Kirkwood is blunt about what that means on the ground: less money flowing through the region’s mining equipment, technology and services (METS) cluster, fewer contracts for small contractors, and more caution around new hires or capital purchases.

METS and equipment suppliers on the frontline

Photo cfedits: westernthunderer – John from Brisbane. Coal is still Queensland’s major mineral export, despite reductions in demand as coal fired power stations go offline. That is called thermal coal. We often forget that coal is still an important ingredient in other metal processes and metallurgical coal is still fundamental to steel making all round the world. Coal leaves Queensland from four major ports at Abbott Point, Hay Point, Gladstone and also Brisbane where coal from the Darling Downs is loaded onto ships after a sinuous trip over the Great Dividing Range.
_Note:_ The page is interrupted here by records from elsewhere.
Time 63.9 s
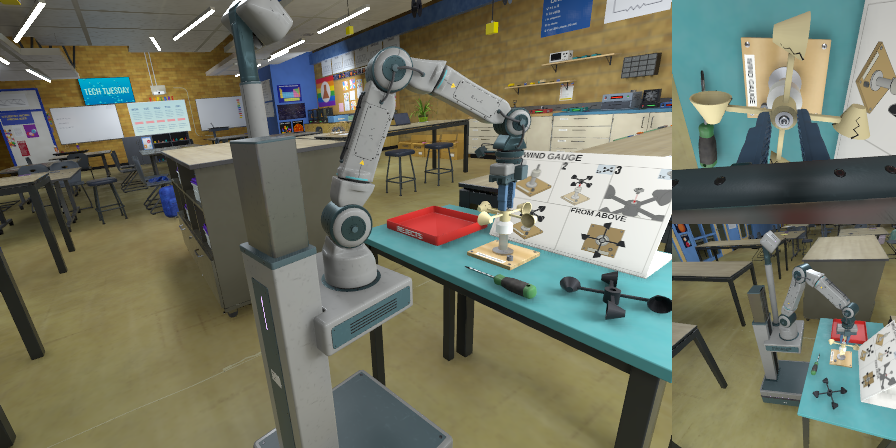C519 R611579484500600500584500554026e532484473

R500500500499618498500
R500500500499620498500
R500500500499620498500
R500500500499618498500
Large exports of coal also are handled at Newcastle and Port Kembla in New South Wales, while iron ore heads out from the Pilbara and south coast of Western Australia. No one would suggest we go without steel.

For HeavyQuipmag readers, the numbers translate directly into pressure on workshops, dealers and contractors.

Kirkwood notes that the dollars being removed from regional economies were previously being spent with local METS businesses, individual suppliers and contractors who keep Queensland’s coal mines running.

At the same time, a series of mine decisions has tightened the screws:

BHP Mitsubishi Alliance (BMA) has chosen not to proceed with the Saraji East underground mine in the Bowen Basin, despite environmental approval, explicitly citing Queensland’s royalty regime as “unsustainable”. The project had been expected to support up to 1,000 construction and 500 operational jobs and a major new fleet of underground and surface equipment.
BMA is also mothballing Saraji South and cutting around 750 jobs across Queensland, affecting operations and training facilities around Mackay.
QCoal’s Cook Colliery has now been closed, with around 70 jobs lost, after struggling to turn a profit under low prices, high costs and the current royalty structure.

These decisions ripple along the value chain. Fewer greenfield projects and early mine closures mean fewer full new fleets of trucks and loaders, but more demand for:

  • component rebuilds in Mackay and Rockhampton
  • life-extension projects on existing fleets
  • efficiency upgrades such as autonomy, high-efficiency dragline parts and advanced maintenance services

In other words, the mix of work is shifting from growth capital to defensive spending, exactly as you would expect when margins come under pressure.

Royalties at the centre of the dispute

At the heart of the debate is Queensland’s progressive coal royalty scheme, introduced in July 2022.

The latest schedule, as published by Queensland Revenue Office, applies a sliding scale per tonne based on the average price received:

up to 100 AUD per tonne: 7 percent
100 to 150 AUD: 12.5 percent on the slice above 100
150 to 175 AUD: 15 percent on the slice above 150
175 to 225 AUD: 20 percent on the slice above 175
225 to 300 AUD: 30 percent on the slice above 225
above 300 AUD: 40 per cent on the slice above 300

Industry groups, including QRC, have repeatedly branded this as creating “the world’s highest coal royalty rates”, arguing it leaves Queensland uncompetitive against New South Wales, North America and emerging suppliers like Mozambique.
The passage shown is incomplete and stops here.